Stephen Few’s Derivation of Tufte: The Data-Pixel Ratio
By Tim Wilson on in Data Visualization, Excel with 2 Comments
I’ve glanced through various folks’ copies of Stephen Few’s Information Dashboard Design: The Effective Visual Communication of Data on several occasions over the past few years. And, it was a heavy influence on the work that an ad hoc team in the BI department at National Instruments undertook a couple of years ago to standardize/professionalize the work they were putting out.
I finally got around to reading a good chunk of the book as I was flying a three-legged trip out to British Columbia last week…and it is good! One section that particularly struck me started on page 100:
Edward R. Tufte introduced a concept in his 1983 classic The Visual Display of Quantitative Information that he calls the “data-ink ratio.” When quantitative data is displayed in printed form, some of the ink that appears on the page presents data, and some presents visual content that is not data.
He then applies it as a principle of design: “Maximize the data-ink ratio, within reason. Every bit of ink on a graphic requires a reason. And nearly always that reason should be that the ink presents new information.”
This principle applies perfectly to the design of dashboards, with one simple revision: because dashboards are always displayed on computer screens, i’ve changed the work “ink” to “pixels.”
I’ll actually go farther and say that “dashboards” can be replaced with “spreadsheets” and this maxim holds true. Taking some sample data straight from Few’s book, and working with a simple table, below is how at least 50% of Excel users would format a simple table with bookings by geographic region:
Look familiar? The light gray gridlines in the background turned on in Excel by default. And, a failure to resist the urge to put a “thin” grid around the entire data set.
Contrast that with how Few represents the same data:
Do you agree? This is clearly an improvement, and all Few really did was remove the unnecessary non-data pixels.

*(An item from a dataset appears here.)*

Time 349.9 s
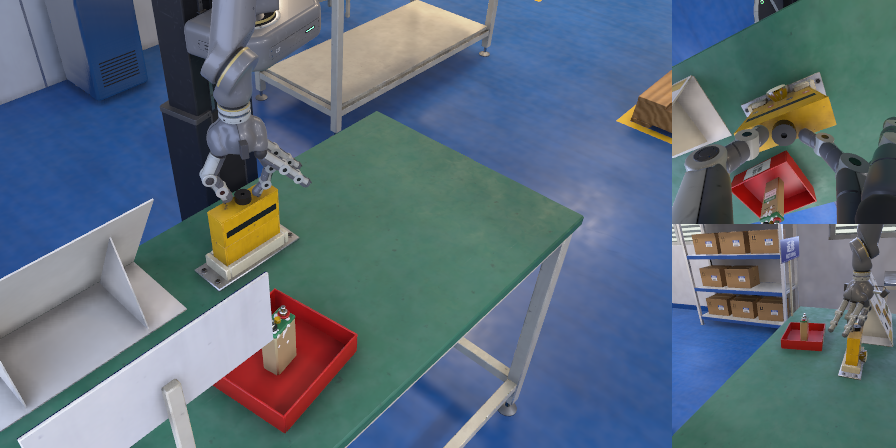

So, how would I have actually formatted the table? It’s tough to resist the urge to add color, and I am a fan of alternating shaded rows, which I can add with a single button click based on a macro that adds conditional formatting (“=MOD(ROW()+1,2)=0″ for shaded and “=MOD(ROW(),2)=0″ for not shaded):
In this case…I’d actually vote for Few’s approach. But, even Few gives the okay to lightly shaded alternative rows later in the same chapter, when some sort of visual aid is needed to follow a row across a large set of data. That’s really not necessary in this case. And, does bolding the totals really add anything? I don’t know that it does.
The book is a great read. It’s easy to dismiss the topic as inconsequential — the data is the data, and as long as it’s presented accurately, does it really matter if it’s presented effectively? In my book, it absolutely does matter. The more effectively the data is presented, the less work the consumer of the data needs to do to understand it. The human brain, while a wondrously effective computer, has its limits, and presenting data effectively allows the brain to spend the bulk of its effort on assessing the information rather than trying to understand the data.